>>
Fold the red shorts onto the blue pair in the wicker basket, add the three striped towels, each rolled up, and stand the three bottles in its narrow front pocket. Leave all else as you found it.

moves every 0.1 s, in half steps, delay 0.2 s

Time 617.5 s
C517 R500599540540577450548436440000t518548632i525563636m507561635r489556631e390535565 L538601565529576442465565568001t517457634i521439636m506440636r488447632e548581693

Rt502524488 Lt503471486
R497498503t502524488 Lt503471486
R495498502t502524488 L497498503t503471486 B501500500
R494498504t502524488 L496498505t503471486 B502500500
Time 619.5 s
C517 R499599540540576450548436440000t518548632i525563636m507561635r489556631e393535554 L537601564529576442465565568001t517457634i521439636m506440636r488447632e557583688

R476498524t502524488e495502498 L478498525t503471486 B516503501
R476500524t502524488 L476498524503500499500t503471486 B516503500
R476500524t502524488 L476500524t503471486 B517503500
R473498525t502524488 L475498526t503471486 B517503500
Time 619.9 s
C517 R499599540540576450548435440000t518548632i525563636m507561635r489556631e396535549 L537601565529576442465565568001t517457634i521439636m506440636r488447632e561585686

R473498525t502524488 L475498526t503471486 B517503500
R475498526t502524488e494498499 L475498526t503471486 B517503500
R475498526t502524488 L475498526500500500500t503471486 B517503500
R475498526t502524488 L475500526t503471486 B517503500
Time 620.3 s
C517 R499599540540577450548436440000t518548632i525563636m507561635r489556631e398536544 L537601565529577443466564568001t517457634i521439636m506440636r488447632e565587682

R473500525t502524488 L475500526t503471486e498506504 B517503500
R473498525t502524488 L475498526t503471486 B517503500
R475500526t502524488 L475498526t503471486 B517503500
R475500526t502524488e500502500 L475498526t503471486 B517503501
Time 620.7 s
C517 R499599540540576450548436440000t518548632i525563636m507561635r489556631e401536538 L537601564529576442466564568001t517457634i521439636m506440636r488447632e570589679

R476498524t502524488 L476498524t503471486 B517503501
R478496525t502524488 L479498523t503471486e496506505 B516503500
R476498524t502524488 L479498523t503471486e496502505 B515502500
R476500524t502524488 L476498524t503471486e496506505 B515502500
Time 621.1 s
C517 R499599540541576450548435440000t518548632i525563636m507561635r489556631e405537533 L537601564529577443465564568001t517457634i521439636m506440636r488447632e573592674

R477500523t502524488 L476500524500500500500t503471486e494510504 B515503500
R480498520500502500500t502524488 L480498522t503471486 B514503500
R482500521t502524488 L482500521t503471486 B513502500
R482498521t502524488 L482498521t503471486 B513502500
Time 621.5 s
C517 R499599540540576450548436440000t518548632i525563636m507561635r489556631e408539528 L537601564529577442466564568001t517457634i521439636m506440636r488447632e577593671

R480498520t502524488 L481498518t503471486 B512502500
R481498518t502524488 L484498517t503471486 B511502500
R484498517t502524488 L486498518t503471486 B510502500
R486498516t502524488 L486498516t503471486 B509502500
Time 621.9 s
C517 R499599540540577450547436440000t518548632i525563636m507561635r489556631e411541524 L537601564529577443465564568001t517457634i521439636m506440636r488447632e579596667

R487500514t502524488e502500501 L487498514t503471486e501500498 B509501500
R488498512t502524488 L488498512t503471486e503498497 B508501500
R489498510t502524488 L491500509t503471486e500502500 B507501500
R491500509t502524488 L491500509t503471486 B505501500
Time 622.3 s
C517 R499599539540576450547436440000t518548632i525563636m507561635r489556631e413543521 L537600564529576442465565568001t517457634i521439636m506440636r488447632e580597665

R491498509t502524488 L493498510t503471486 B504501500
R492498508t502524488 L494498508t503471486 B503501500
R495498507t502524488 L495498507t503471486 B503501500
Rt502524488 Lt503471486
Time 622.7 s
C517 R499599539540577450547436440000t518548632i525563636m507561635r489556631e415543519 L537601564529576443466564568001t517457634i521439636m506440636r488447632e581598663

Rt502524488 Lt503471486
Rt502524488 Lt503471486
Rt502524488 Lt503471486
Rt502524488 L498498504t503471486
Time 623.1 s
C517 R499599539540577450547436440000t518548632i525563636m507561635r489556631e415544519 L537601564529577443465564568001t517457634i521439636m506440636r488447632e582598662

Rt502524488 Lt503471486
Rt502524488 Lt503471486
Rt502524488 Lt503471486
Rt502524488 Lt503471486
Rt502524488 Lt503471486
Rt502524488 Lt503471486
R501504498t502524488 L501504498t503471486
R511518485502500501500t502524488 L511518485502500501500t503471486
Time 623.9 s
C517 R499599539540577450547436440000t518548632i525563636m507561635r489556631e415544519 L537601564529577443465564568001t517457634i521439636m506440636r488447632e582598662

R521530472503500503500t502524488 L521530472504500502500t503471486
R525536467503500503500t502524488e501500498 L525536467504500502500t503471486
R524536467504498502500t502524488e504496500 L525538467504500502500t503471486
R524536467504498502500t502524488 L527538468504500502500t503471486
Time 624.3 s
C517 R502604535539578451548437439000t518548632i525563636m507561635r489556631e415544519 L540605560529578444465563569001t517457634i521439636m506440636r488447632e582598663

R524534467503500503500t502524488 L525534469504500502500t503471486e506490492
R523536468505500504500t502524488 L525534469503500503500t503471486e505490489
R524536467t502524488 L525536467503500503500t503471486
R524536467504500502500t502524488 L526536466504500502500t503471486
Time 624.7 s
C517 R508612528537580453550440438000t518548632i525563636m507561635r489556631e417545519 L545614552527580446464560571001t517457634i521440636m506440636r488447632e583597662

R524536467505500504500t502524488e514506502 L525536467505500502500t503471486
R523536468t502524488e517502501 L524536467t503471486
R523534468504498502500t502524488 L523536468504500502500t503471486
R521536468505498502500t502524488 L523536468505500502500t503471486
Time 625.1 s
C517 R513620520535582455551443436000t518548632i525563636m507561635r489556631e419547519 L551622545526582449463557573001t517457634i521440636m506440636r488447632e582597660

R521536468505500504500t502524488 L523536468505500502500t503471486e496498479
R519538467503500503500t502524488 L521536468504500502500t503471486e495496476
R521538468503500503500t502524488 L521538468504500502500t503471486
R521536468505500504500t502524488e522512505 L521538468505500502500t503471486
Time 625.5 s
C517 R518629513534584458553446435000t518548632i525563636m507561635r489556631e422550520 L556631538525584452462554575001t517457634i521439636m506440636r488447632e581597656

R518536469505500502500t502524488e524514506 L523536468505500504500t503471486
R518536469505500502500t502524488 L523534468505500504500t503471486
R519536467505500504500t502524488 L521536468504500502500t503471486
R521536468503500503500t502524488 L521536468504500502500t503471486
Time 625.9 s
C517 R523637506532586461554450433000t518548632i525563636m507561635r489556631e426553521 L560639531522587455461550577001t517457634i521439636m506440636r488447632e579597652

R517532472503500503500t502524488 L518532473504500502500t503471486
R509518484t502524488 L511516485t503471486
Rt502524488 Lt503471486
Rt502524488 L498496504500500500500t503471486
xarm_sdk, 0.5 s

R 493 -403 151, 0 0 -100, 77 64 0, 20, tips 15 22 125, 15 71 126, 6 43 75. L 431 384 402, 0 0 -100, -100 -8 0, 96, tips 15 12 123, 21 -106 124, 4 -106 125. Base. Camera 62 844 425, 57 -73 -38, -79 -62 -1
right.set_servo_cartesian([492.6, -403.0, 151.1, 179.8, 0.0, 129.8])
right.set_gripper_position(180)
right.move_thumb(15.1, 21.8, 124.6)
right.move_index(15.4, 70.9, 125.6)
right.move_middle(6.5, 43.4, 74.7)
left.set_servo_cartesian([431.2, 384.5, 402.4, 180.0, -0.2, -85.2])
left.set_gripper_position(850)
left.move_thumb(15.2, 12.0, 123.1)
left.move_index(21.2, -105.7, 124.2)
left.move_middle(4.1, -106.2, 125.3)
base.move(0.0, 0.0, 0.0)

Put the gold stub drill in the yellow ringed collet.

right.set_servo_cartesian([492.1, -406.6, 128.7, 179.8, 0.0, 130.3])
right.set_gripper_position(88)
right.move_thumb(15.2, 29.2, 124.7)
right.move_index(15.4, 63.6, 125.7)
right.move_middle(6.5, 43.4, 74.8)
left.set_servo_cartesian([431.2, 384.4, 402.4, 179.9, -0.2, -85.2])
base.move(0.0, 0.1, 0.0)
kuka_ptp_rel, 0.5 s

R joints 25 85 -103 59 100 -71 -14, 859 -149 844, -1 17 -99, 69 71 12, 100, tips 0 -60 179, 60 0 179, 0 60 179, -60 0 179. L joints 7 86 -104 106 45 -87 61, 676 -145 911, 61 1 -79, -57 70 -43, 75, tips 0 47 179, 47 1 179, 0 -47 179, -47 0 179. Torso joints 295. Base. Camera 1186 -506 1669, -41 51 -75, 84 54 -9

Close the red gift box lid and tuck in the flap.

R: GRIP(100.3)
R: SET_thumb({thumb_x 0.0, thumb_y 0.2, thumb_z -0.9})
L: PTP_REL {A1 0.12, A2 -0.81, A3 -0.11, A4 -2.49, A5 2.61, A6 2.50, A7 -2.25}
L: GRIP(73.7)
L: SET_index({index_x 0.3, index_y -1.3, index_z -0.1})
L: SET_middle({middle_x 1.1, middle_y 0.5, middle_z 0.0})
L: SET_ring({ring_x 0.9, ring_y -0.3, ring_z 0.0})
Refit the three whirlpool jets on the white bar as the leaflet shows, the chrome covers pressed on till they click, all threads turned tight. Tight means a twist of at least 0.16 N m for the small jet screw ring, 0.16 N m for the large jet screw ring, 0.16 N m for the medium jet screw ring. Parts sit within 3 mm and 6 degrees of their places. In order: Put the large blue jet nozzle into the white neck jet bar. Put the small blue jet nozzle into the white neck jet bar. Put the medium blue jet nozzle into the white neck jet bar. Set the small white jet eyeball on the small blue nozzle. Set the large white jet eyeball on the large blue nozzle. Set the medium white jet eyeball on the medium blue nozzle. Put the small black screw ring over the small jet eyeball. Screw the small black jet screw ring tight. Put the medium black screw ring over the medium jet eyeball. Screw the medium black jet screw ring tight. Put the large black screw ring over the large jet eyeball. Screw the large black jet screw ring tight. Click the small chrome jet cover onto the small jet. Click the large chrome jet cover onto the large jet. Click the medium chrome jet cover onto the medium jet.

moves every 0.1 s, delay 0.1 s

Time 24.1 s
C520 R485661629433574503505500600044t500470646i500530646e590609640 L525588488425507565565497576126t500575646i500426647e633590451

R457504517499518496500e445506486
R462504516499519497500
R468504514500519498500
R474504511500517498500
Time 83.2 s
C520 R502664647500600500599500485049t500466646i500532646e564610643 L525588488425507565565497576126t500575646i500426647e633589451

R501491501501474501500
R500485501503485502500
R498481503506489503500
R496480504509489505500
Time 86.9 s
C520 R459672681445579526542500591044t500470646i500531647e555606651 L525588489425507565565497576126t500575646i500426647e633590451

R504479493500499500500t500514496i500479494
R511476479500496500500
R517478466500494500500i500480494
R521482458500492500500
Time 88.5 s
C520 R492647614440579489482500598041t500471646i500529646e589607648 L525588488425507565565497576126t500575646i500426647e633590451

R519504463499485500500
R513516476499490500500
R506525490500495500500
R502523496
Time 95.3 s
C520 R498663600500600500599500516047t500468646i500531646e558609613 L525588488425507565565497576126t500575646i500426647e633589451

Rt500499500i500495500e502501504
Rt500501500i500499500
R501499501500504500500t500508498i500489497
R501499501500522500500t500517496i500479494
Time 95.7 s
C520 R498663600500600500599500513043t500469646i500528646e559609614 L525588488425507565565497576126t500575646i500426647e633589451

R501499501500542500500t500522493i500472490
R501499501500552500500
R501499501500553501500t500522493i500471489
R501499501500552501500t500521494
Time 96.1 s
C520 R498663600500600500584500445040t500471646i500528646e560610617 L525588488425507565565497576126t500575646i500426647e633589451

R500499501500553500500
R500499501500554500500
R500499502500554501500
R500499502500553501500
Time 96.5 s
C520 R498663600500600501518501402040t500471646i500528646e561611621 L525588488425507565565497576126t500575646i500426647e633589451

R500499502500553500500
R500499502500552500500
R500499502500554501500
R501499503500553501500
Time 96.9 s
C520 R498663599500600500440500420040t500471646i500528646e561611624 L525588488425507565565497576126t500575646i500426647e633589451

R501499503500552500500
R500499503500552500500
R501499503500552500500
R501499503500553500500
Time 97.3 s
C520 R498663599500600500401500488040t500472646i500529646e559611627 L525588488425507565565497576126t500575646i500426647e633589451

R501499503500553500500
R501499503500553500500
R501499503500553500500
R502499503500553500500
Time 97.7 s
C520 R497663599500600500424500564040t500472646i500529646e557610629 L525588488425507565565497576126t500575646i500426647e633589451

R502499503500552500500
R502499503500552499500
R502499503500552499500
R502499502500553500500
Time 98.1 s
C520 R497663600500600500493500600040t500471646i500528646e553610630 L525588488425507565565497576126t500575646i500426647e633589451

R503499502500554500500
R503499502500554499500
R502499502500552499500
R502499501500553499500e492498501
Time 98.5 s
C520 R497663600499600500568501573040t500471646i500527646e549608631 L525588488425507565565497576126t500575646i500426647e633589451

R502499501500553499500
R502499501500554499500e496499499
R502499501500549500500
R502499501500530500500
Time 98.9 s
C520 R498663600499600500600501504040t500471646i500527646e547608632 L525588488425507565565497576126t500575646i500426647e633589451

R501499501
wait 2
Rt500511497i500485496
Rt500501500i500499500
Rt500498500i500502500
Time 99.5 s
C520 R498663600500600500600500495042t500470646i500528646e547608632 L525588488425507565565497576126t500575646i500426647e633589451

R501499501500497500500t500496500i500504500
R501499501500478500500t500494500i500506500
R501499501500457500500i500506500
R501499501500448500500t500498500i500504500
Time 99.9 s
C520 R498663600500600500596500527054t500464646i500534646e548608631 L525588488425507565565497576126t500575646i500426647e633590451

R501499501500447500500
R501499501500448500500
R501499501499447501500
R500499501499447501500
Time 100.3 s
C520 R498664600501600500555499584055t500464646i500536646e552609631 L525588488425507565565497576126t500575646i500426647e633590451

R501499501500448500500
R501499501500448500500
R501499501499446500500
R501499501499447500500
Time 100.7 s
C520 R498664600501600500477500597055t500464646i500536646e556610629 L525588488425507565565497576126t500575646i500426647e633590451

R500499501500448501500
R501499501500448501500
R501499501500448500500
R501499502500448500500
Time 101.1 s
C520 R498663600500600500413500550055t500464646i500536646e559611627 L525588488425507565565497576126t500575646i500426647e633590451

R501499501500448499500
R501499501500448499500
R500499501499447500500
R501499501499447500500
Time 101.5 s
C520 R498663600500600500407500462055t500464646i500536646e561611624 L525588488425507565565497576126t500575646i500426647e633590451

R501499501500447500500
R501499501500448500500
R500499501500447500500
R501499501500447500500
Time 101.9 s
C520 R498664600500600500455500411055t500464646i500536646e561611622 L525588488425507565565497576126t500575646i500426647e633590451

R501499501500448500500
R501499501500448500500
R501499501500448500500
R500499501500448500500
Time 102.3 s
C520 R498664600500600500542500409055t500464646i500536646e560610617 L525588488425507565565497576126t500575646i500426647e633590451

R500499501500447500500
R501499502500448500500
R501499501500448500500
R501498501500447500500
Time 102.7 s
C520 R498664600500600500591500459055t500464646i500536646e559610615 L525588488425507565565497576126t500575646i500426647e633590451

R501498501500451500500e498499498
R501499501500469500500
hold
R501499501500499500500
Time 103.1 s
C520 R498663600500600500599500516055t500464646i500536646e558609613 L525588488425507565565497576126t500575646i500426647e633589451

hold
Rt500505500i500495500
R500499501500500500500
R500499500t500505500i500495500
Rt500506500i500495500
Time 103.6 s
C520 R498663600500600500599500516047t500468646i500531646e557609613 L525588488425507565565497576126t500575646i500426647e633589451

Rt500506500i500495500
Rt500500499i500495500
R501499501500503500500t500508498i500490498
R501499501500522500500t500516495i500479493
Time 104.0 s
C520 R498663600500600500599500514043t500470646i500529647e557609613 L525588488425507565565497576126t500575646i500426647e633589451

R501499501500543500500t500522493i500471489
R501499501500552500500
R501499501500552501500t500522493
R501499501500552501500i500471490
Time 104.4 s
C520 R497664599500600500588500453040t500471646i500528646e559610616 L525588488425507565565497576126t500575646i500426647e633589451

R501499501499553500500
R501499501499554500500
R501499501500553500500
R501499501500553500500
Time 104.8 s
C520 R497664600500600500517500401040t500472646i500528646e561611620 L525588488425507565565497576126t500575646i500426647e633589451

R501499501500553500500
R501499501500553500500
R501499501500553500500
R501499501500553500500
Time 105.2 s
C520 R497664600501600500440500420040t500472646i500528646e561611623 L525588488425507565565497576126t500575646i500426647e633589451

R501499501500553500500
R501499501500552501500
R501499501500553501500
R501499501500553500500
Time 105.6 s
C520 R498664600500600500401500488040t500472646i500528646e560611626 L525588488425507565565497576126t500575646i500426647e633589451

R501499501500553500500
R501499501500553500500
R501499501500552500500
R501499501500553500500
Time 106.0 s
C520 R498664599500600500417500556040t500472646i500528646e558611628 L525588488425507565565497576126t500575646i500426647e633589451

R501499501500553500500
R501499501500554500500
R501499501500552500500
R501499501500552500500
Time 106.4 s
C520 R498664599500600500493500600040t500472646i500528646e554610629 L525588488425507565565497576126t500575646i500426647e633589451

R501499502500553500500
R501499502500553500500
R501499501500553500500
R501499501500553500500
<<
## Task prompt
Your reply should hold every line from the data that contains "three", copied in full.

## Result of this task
Fold the red shorts onto the blue pair in the wicker basket, add the three striped towels, each rolled up, and stand the three bottles in its narrow front pocket. Leave all else as you found it.
Refit the three whirlpool jets on the white bar as the leaflet shows, the chrome covers pressed on till they click, all threads turned tight. Tight means a twist of at least 0.16 N m for the small jet screw ring, 0.16 N m for the large jet screw ring, 0.16 N m for the medium jet screw ring. Parts sit within 3 mm and 6 degrees of their places. In order: Put the large blue jet nozzle into the white neck jet bar. Put the small blue jet nozzle into the white neck jet bar. Put the medium blue jet nozzle into the white neck jet bar. Set the small white jet eyeball on the small blue nozzle. Set the large white jet eyeball on the large blue nozzle. Set the medium white jet eyeball on the medium blue nozzle. Put the small black screw ring over the small jet eyeball. Screw the small black jet screw ring tight. Put the medium black screw ring over the medium jet eyeball. Screw the medium black jet screw ring tight. Put the large black screw ring over the large jet eyeball. Screw the large black jet screw ring tight. Click the small chrome jet cover onto the small jet. Click the large chrome jet cover onto the large jet. Click the medium chrome jet cover onto the medium jet.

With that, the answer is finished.